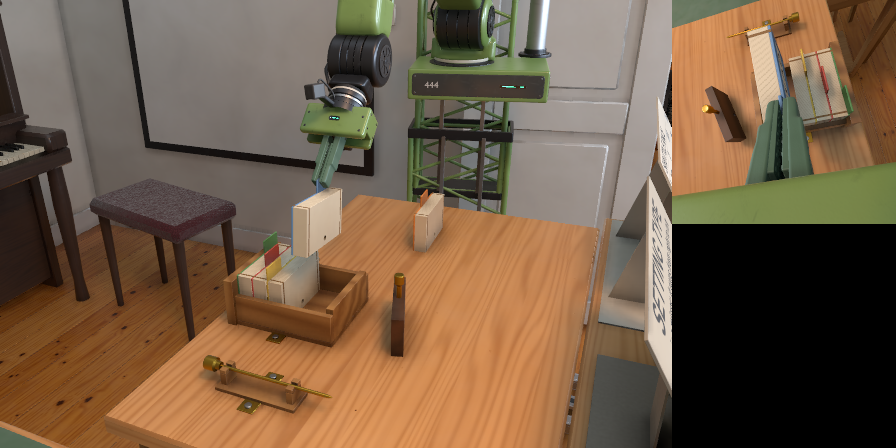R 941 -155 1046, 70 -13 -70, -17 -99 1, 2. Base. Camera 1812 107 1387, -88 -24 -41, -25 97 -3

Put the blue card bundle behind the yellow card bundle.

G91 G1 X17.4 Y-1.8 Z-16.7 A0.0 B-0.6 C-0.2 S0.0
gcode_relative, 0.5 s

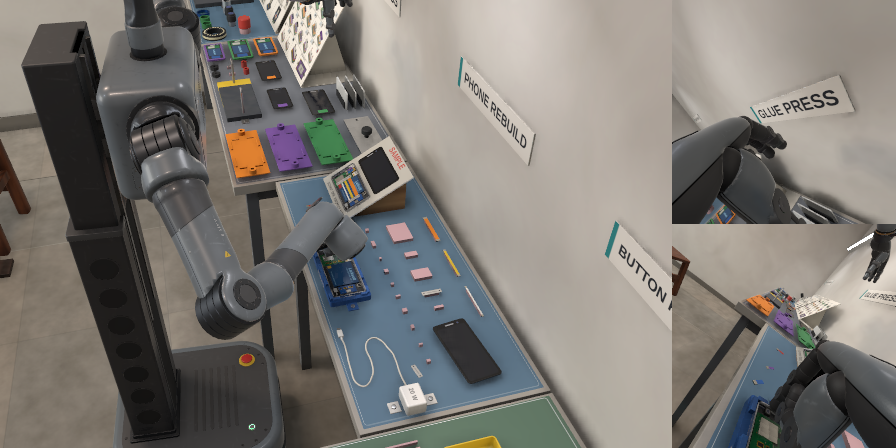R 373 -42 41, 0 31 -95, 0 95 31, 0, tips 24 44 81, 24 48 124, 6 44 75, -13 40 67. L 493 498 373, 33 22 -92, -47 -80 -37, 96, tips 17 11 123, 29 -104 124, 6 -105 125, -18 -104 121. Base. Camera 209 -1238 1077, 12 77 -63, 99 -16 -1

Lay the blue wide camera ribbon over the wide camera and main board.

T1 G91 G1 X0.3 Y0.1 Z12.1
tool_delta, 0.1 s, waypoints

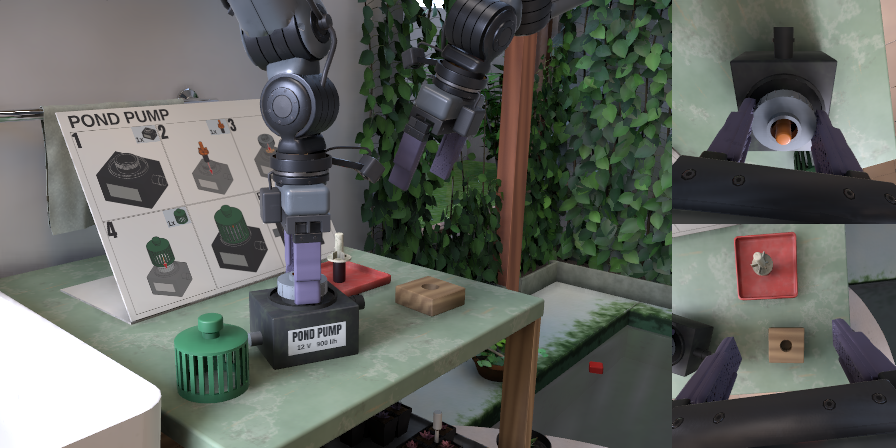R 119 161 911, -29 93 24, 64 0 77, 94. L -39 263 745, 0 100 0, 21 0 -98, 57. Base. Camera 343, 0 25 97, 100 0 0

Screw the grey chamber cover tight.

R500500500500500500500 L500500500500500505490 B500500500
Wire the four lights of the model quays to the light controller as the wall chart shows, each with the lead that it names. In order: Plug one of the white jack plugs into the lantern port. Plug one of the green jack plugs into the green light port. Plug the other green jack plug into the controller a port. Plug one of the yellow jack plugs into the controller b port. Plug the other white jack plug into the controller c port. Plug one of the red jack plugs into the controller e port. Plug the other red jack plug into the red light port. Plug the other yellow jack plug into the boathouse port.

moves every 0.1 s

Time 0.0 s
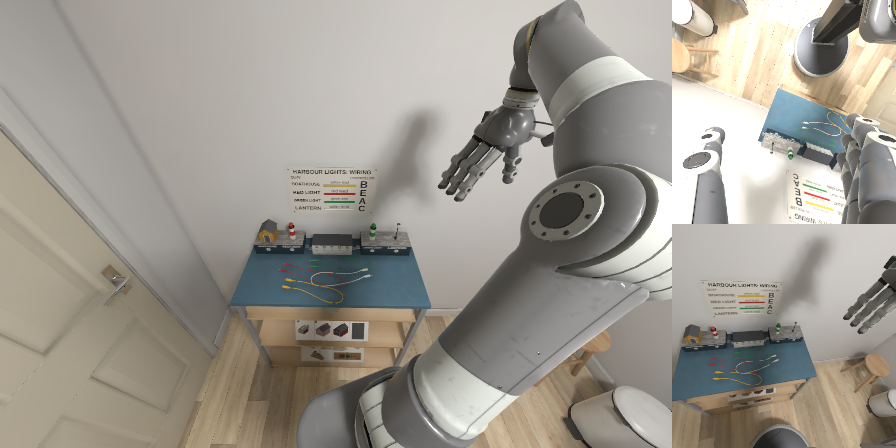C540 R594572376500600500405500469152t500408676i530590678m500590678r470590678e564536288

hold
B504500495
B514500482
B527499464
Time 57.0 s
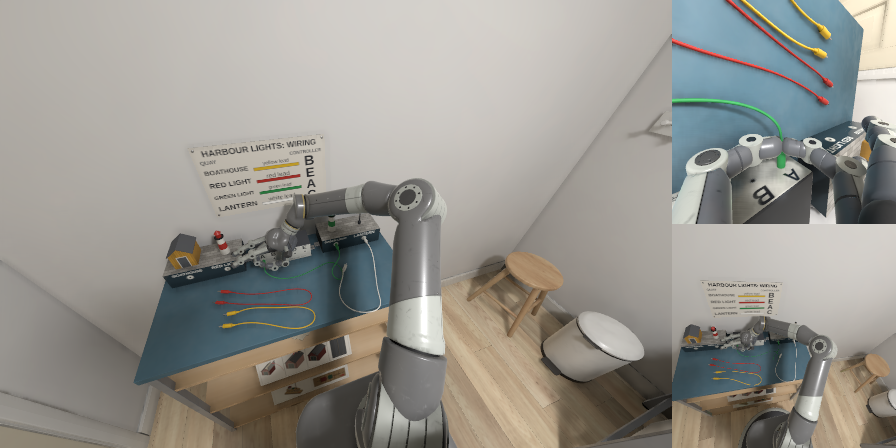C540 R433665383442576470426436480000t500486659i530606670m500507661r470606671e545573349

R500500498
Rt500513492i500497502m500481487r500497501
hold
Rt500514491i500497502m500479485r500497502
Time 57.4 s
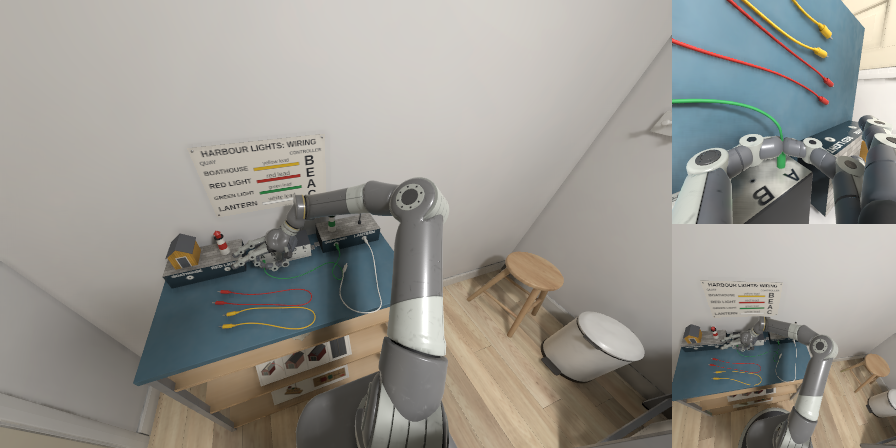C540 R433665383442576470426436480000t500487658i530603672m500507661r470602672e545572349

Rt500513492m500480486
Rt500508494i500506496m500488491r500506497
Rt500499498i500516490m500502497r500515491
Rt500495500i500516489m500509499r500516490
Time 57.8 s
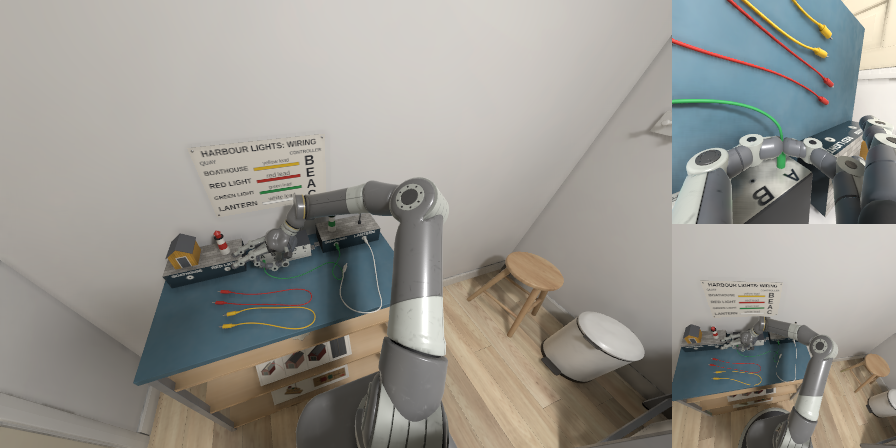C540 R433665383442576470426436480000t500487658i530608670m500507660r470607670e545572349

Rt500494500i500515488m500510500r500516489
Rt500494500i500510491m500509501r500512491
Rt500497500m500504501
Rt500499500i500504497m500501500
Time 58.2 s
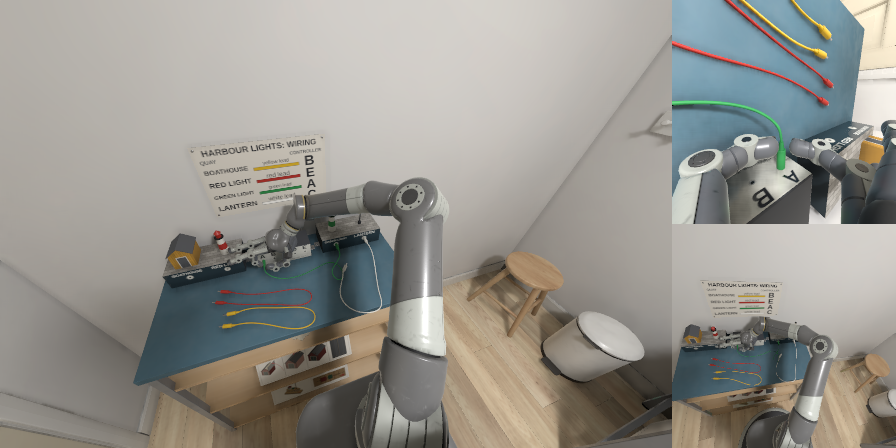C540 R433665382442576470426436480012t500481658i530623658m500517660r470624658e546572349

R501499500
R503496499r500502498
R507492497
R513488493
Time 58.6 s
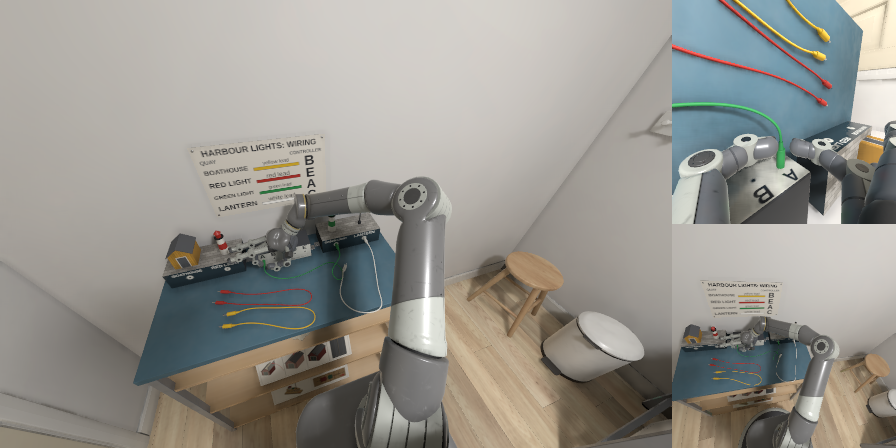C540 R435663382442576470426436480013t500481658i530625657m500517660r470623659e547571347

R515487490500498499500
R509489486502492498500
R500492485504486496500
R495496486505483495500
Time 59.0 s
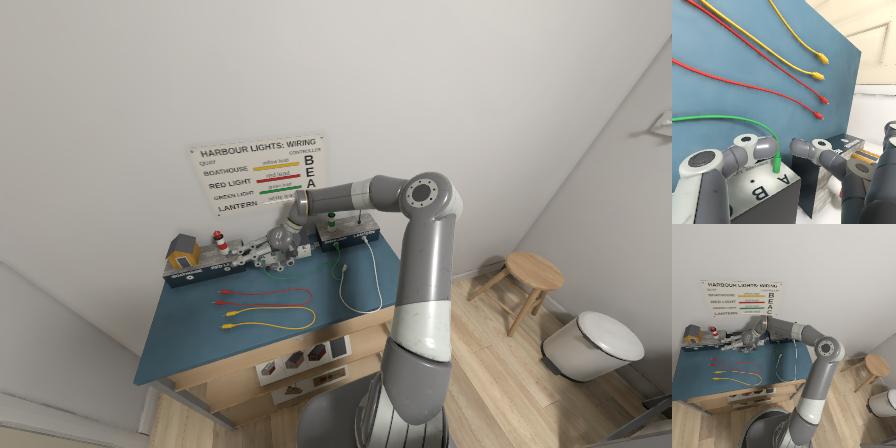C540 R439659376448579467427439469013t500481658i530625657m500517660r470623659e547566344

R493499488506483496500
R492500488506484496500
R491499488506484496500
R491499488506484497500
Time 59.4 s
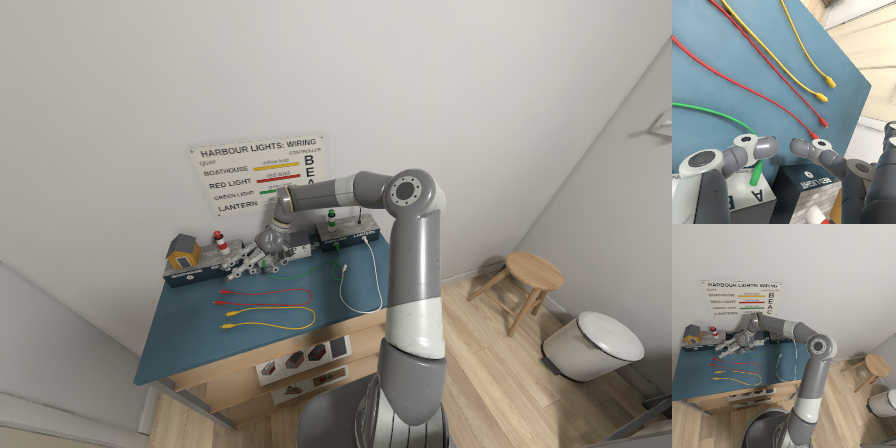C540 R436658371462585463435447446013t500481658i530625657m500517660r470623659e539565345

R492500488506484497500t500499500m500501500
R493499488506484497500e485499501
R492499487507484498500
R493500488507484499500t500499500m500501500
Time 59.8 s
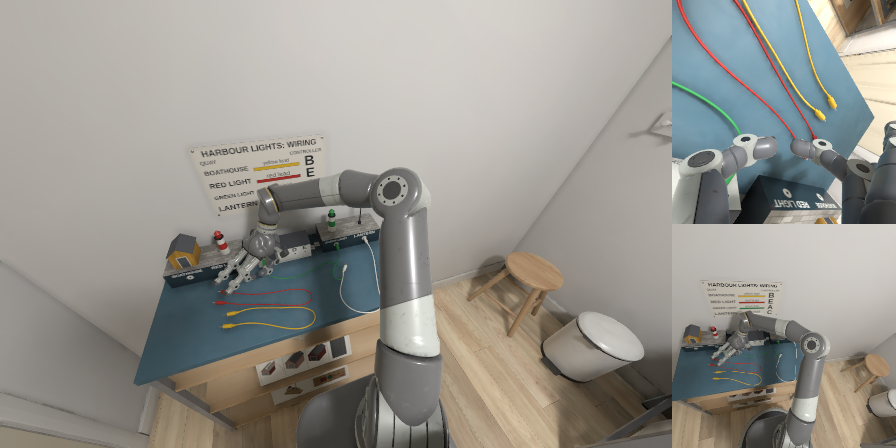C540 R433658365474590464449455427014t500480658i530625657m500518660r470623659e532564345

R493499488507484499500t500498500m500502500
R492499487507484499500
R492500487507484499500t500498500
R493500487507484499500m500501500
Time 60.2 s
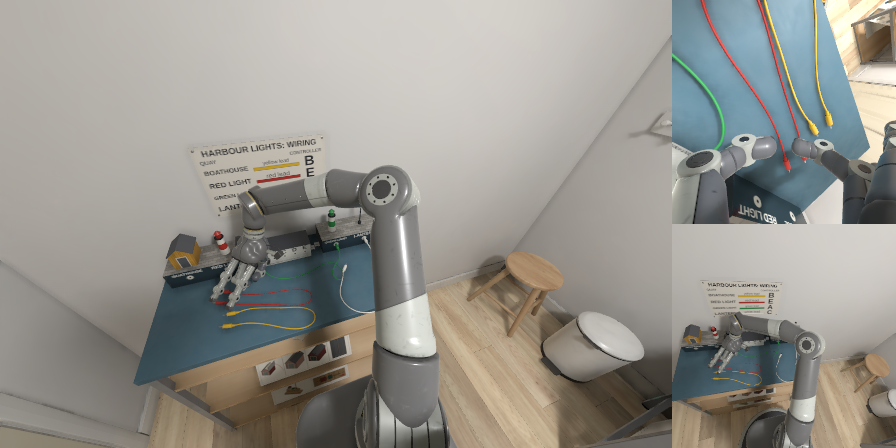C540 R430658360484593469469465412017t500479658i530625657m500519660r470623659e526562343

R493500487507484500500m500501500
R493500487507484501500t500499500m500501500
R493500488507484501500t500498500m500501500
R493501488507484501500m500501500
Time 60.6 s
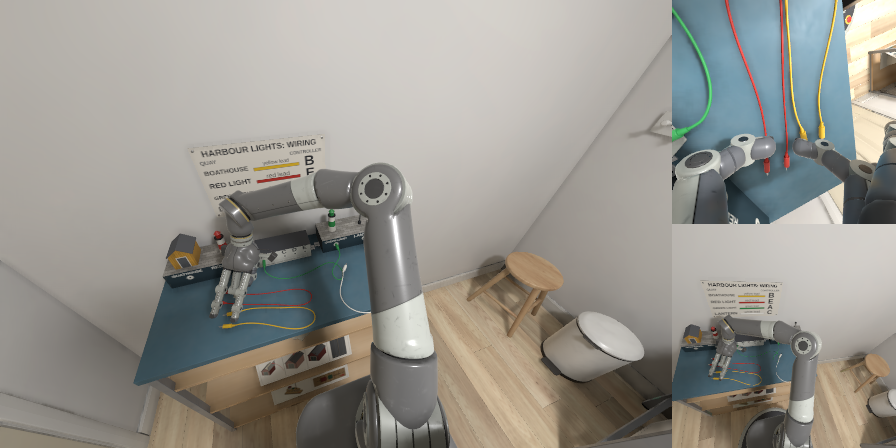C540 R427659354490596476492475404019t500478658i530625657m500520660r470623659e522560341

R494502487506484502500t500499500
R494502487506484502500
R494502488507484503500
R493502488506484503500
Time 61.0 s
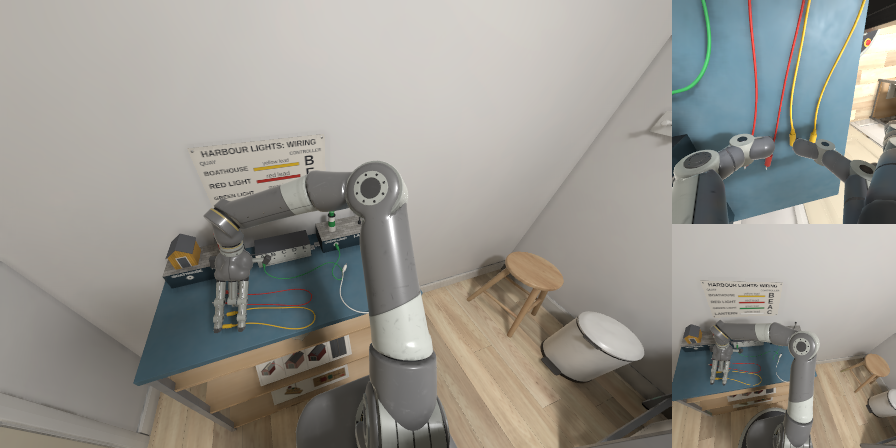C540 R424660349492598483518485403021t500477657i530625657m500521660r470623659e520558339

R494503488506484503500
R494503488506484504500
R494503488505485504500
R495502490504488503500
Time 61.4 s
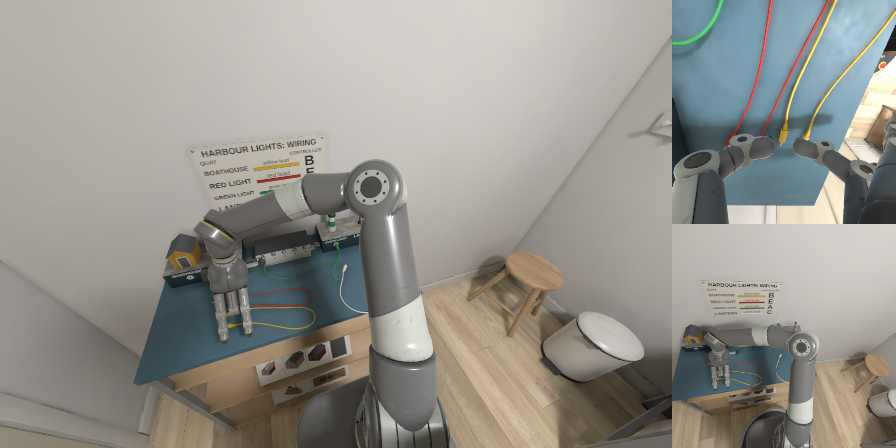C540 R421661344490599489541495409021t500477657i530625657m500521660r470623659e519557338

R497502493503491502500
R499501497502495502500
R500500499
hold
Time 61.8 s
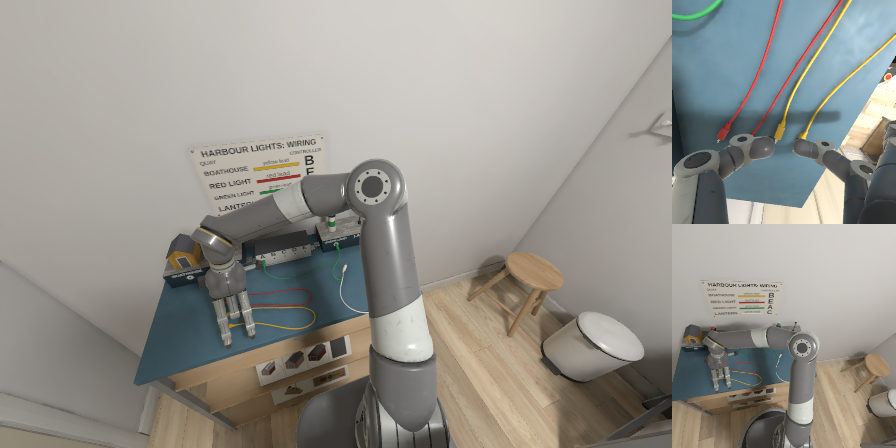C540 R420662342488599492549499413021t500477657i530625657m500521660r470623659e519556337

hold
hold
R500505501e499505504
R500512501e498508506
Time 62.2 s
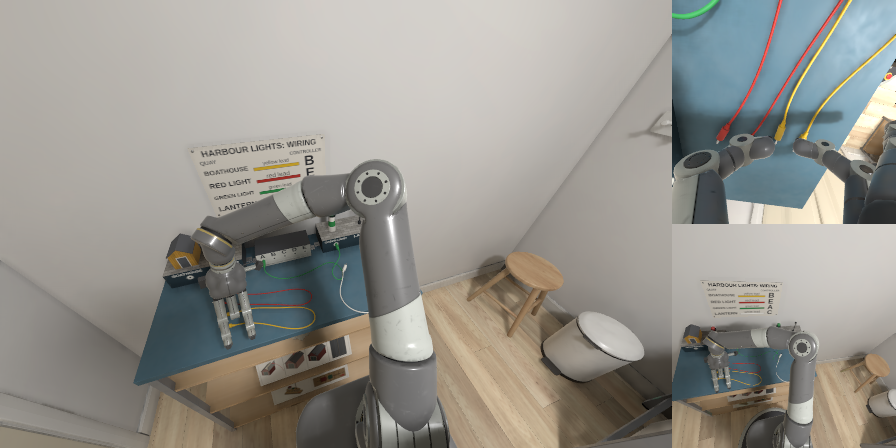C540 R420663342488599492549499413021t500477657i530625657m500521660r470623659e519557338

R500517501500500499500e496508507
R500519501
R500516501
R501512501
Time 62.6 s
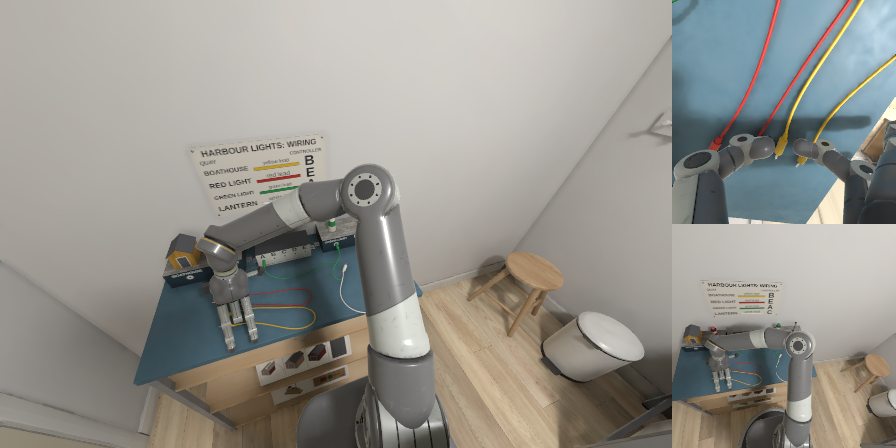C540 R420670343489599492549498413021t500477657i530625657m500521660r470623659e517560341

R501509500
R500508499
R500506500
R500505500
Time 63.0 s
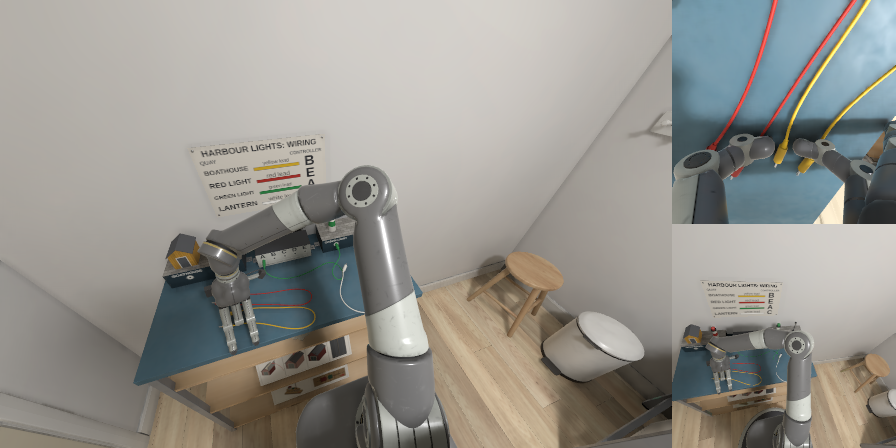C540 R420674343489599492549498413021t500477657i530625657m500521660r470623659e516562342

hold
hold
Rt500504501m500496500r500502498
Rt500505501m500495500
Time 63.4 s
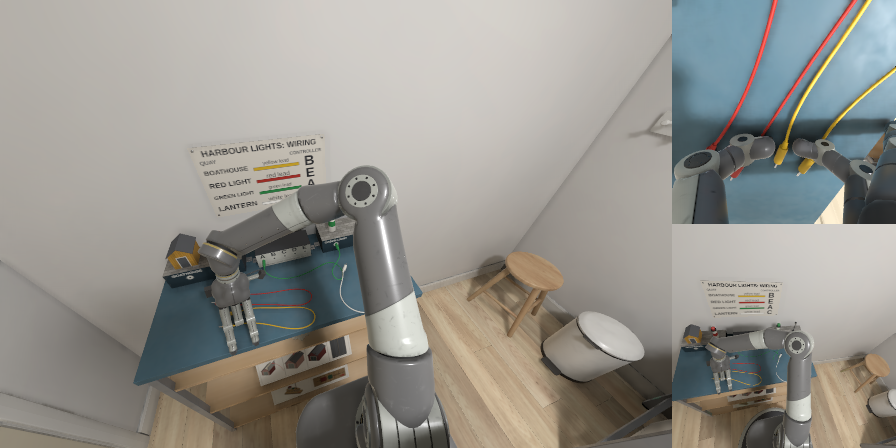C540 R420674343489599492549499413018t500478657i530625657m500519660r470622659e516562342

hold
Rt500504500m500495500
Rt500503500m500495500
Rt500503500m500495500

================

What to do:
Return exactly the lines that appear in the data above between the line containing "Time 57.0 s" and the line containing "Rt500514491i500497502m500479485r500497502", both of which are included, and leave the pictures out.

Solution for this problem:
Time 57.0 s
C540 R433665383442576470426436480000t500486659i530606670m500507661r470606671e545573349

R500500498
Rt500513492i500497502m500481487r500497501
hold
Rt500514491i500497502m500479485r500497502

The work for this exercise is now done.